Investigators recently reported a novel inflammatory syndrome of arthritis, orogenital ulcers and ocular inflammation that is due to highly penetrant loss of function variants in A20 (OMIM #616744) [10**]. A20, a protein encoded by the TNFAIP3 gene, is a potent inhibitor of the NF-KB signaling pathway [20]. Activation of NF-KB is important for the expression of several proinflammatory genes and SNPs in TNFAIP3 have been linked to a number of autoimmune disorders including systemic lupus erythematosus (SLE) and rheumatoid arthritis (RA) [11,12]. Mice deficient in A20 were shown several years ago to be hypersensitive to TNF and die from multiorgan inflammation and cachexia [21]. In five families reported to present with a dominant syndrome of arthritis, ocular inflammation and orogenital ulcers, WES and targeted sequencing identified five truncating mutations in the A20 protein [10**]. Several patients were successfully treated with TNF inhibitors, as might be anticipated given the role of TNF in the mouse studies [21]. Because the A20 mutant patients shared phenotypic features with Behcet’s disease, targeted Sanger sequencing in over 700 Turkish and Japanese patients with Behcet’s disease was performed leading to the discovery of an additional patient with a frameshift mutation in TNFAIP3. Most of the patients identified were female and presented with disease from age 7 months to 16 years. Other less common clinical manifestations included gastrointestinal inflammation, pathergy, and skin rash [10**].

A20 is a ubiquitin-editing protein that negatively regulates NF-KB signaling [20]. Five of the six A20 variants mapped to the ovarian tumor domain (OTU) that mediates deubquitinase activity [10**]. The mutations were shown to lead to truncated proteins that experimentally appeared to undergo rapid degradation. The sixth A20 mutation identified resides in the fourth zinc-finger (ZnF4), which is responsible for E3 ubiquitin ligase activity. Interestingly, prior studies using knock-in mice engineered with point mutations that disrupt the functional activity of either the ZnF4 domain or the OTU domain showed that mice had increased inflammatory responsiveness to TNF and sensitivity to colitis [22]. In patients with A20 mutations, PBMCs demonstrated a reduction in wild-type A20 protein [10**]. Functionally, mutant proteins were unable to significantly suppress TNF-induced NF-KB activity and there was evidence of enhanced signaling in multiple steps in the NF-KB signaling cascade. The sera from patients had elevated levels of several proinflammatory cytokines including TNF, IL-1B, IL-6, and IL-17, consistent with persistent NF-KB activation. The investigators additionally identified a possible role for mutant A20 in activation of the Nlrp3 inflammasome, independent of an effect on NF-KB. The discovery of the haploinsufficency of A20 syndrome (HA20) provides confirmatory evidence that A20 has an important role in human disease. Furthermore, patients with A20 mutations provide human biological evidence in support of a functional role of the more common TNFAIP3 variants identified in polygenic inflammatory diseases.
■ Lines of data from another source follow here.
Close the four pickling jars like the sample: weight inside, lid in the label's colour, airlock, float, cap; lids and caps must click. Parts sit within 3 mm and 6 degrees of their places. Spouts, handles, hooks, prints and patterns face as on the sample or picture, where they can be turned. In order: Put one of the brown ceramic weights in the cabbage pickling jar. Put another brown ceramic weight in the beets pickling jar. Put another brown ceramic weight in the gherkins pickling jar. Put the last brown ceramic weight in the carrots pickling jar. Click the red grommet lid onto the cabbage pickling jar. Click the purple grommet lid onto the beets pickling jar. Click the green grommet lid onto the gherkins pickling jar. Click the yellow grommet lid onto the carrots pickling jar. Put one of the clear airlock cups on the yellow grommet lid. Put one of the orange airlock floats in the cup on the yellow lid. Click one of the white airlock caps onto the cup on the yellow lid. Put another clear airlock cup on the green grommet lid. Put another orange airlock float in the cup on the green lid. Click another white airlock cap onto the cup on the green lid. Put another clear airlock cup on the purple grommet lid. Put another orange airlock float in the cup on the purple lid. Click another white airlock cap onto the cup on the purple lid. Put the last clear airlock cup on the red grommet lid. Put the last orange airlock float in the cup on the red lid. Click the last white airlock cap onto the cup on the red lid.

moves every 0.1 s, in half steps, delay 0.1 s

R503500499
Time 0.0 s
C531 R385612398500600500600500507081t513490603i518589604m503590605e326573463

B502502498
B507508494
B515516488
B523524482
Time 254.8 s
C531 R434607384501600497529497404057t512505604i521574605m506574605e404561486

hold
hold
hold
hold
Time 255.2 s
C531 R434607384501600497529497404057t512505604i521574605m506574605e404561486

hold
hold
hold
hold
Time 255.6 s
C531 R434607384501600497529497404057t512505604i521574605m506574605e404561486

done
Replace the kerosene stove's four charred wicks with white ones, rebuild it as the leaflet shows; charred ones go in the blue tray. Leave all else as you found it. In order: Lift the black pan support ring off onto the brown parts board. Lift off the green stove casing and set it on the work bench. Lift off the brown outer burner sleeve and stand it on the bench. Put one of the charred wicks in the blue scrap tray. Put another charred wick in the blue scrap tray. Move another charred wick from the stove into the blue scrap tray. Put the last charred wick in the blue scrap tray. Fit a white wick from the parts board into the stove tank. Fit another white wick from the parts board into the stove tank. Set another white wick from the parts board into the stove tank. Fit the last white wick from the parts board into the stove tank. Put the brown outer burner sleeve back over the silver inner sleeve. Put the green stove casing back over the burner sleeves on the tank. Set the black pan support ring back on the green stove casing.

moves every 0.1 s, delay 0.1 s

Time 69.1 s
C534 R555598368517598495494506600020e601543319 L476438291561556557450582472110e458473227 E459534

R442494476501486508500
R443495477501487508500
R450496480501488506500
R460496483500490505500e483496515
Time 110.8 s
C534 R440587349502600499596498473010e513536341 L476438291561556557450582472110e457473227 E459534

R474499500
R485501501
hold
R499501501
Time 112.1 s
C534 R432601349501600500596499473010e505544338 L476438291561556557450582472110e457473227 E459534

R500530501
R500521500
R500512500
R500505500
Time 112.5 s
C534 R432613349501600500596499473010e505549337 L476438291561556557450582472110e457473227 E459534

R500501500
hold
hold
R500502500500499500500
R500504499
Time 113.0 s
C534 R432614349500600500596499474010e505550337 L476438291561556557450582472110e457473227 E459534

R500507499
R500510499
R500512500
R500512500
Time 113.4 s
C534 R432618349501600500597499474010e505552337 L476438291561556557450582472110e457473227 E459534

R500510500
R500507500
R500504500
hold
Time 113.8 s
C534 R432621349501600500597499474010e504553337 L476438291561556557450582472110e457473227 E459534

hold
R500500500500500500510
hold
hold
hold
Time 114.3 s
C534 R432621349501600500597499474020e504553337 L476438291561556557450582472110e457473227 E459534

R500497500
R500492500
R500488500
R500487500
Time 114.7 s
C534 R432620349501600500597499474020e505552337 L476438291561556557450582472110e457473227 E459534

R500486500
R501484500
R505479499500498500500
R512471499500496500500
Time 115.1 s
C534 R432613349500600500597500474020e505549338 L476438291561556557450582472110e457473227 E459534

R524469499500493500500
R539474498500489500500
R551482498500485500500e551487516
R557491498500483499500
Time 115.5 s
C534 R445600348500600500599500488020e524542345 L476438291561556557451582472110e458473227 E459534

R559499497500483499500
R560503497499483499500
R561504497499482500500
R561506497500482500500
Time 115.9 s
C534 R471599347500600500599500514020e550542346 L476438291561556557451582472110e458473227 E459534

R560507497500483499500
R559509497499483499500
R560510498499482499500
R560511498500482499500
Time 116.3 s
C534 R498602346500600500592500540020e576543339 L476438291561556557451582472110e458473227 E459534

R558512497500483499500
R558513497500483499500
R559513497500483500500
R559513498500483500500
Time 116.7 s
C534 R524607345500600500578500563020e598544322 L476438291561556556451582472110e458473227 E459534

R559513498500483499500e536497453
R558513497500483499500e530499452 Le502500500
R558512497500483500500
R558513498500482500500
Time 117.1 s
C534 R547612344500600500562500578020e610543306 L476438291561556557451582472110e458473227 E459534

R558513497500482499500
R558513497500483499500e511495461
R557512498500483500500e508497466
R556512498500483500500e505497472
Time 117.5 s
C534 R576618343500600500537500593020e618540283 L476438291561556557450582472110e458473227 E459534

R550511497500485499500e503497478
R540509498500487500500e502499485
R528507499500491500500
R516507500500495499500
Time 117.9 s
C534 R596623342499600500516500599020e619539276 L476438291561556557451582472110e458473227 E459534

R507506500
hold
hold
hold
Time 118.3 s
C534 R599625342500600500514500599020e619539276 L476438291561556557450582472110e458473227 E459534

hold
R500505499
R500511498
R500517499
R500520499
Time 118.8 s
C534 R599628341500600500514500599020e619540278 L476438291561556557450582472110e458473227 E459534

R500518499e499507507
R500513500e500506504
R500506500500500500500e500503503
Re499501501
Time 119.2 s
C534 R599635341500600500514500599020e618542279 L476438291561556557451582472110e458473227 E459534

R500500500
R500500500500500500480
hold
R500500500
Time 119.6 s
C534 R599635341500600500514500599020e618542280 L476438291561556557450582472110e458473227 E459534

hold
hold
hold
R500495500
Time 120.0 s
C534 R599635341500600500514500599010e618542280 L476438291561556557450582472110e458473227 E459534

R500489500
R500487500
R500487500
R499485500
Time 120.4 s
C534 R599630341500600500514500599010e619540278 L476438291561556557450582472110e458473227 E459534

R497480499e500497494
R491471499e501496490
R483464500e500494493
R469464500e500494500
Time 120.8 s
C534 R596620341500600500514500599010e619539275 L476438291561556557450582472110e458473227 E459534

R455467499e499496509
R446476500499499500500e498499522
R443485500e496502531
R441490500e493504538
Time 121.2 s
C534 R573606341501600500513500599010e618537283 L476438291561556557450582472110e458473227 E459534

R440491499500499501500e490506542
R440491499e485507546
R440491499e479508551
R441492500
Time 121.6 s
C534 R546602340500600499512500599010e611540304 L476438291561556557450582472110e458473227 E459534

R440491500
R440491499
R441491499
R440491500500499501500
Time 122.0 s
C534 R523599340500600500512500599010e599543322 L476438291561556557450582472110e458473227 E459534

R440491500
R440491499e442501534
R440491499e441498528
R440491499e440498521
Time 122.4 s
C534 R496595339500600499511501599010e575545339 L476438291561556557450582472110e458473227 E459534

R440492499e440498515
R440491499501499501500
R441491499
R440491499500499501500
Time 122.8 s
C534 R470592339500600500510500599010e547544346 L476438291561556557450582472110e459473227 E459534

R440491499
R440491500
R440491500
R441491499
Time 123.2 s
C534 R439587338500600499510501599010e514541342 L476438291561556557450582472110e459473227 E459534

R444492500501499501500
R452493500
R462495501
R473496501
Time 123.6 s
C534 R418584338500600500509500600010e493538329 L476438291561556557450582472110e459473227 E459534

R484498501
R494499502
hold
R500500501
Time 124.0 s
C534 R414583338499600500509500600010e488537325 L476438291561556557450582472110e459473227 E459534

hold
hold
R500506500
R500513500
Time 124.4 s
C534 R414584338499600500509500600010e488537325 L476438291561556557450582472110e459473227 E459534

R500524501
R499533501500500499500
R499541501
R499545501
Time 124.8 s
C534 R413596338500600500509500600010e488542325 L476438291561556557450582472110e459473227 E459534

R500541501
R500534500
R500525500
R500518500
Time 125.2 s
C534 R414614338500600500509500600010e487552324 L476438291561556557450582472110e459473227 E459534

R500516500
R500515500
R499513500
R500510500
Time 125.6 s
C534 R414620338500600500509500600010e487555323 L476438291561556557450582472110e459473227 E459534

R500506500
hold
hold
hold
Rare variants in rheumatoid arthritis

Genome wide association studies have been extremely successful in identifying genetic variants associated with rheumatoid arthritis (RA) susceptibility, with over 100 susceptibility loci identified thus far [23]. A study using polygenic risk scores to model the genetic architecture of rheumatoid arthritis suggests that common genetic variants with weak effects account for a portion of the missing heritability in RA, but low-frequency and rare causal variants also contribute to the underlying genetic risk [24].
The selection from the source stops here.